Are you hearing- or listening?

Sudden hearing loss can be terrifying. I know – I’ve been there.

During the pandemic, I had three bouts of Covid-19. During each of these, my hearing deteriorated noticeably and irreversibly. The impact of this affected my confidence, both personally and professionally, and I felt myself starting to withdraw from certain conversations and social situations.

My story has a happy ending. I now wear an NHS hearing aid whenever I need to – and revel in the amazing benefits of its technology. And I now regularly marvel at the great work done by The Royal National Institute for Deaf People and others in creating awareness around hearing loss.

In the process I’ve discovered, to my surprise, that I’m actually one of many – 1 in 5 UK adults, according to the RNID are deaf, have hearing loss or tinnitus.

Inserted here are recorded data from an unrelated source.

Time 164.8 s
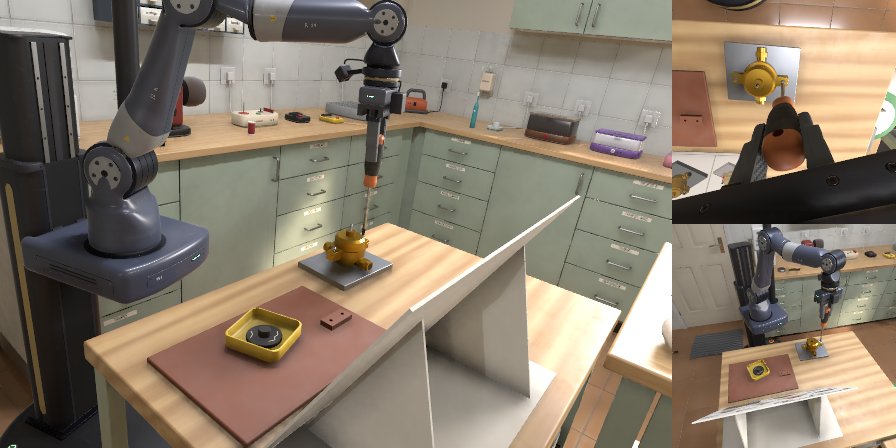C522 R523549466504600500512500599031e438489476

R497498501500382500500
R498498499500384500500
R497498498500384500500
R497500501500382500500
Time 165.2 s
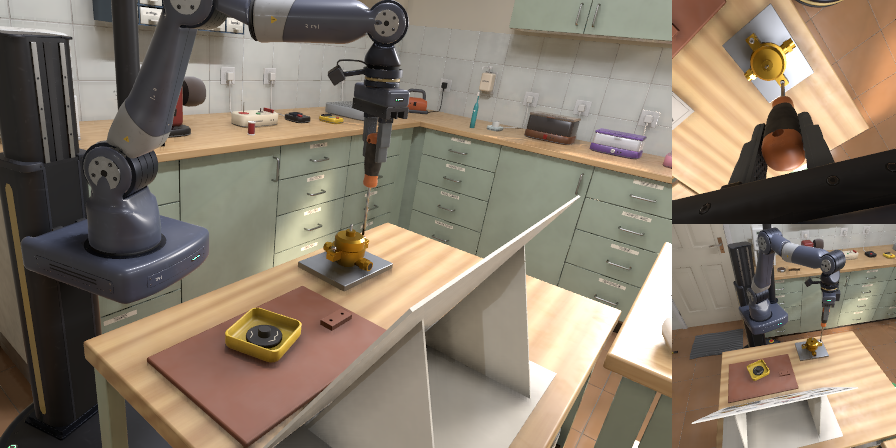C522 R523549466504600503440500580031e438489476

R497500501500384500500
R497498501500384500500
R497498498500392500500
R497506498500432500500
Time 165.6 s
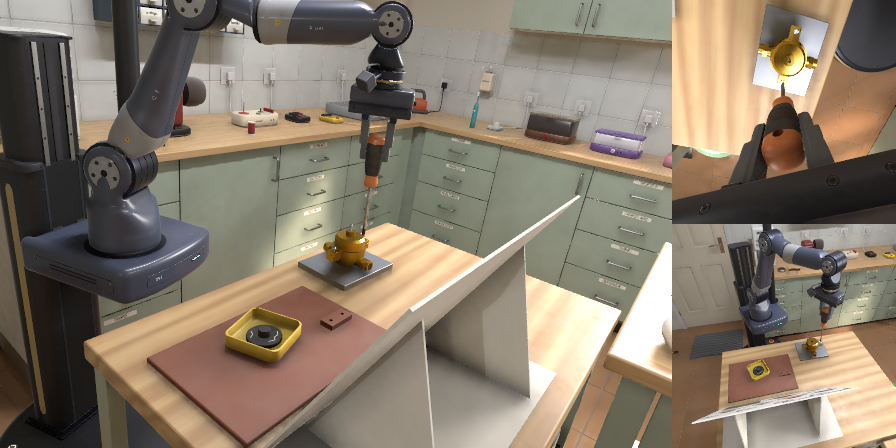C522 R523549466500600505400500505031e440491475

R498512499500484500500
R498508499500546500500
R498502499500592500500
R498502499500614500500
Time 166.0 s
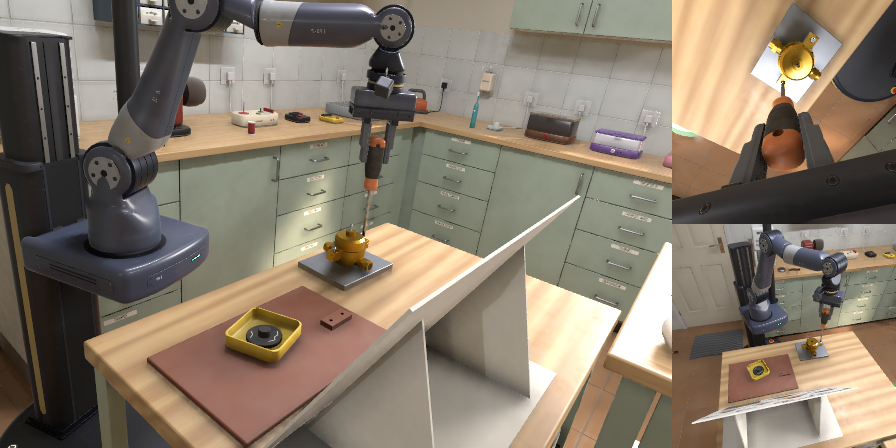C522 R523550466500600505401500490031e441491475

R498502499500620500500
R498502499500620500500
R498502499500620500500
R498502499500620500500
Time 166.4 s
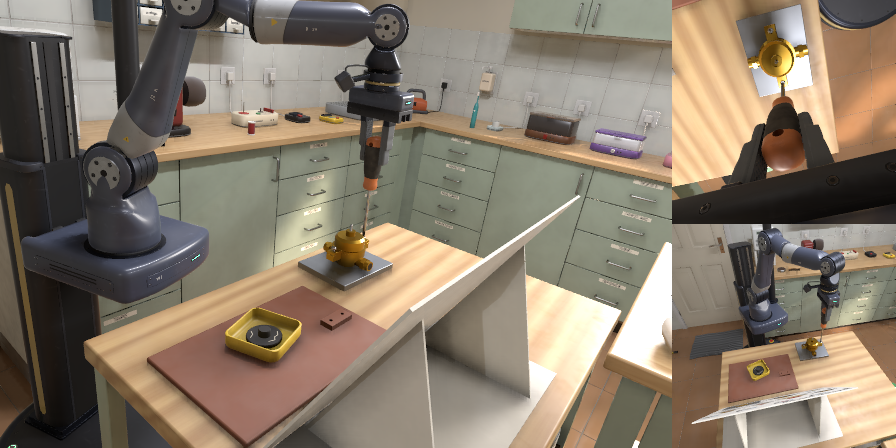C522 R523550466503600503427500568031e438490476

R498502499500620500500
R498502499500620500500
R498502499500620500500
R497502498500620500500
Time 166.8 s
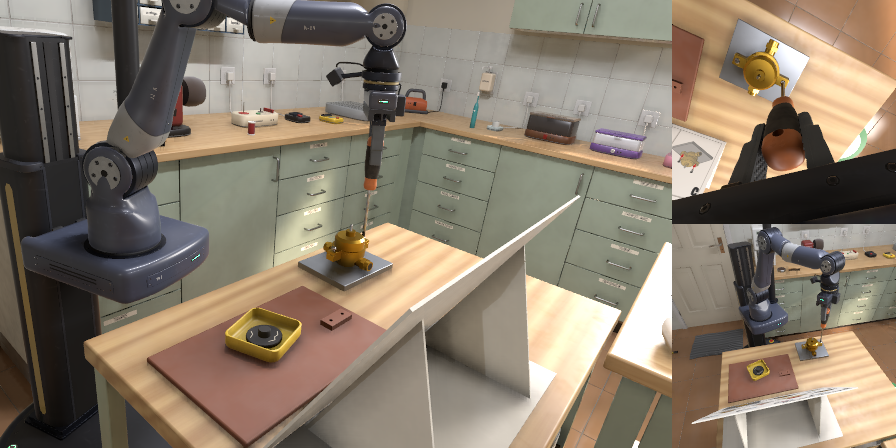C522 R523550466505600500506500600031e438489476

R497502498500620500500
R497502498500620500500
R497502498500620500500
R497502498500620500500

In my work, as I’m sure in yours, listening is rather important. For example, when we develop content audits, strategies and thought leadership for our clients, it all begins by listening very carefully to what they have to say, to help them find answers. And listening was difficult, I discovered, when I couldn’t hear.

My earlier listening journey had been a gradual one. When I was a magazine editor a few years back, I interviewed people, asked questions and heard their answers. I thought that meant I was a good listener, but I wasn’t.

It was only when I moved into consultancy that I realised that I hadn’t been listening at all. I had only really been listening selectively, for the headline or the key quote that I needed to make the story work.

Listening is truly paying attention to what someone says, showing empathy and then building on it in a way that adds value and makes sense to them. Listening helps us to come up with better answers, build networks and relationships.

It was only when I couldn’t hear, that I truly realised how important listening is.

So my message to anyone who thinks they are experiencing hearing loss, even if they think it’s mild, part of getting older or they don’t want to “make a fuss”, is not to delay and suffer in silence (as I did at first, quite literally).

Do something about it. Hearing loss really affects how you think and feel inside, as well as understanding what’s going on outside. So go and get yourself checked out.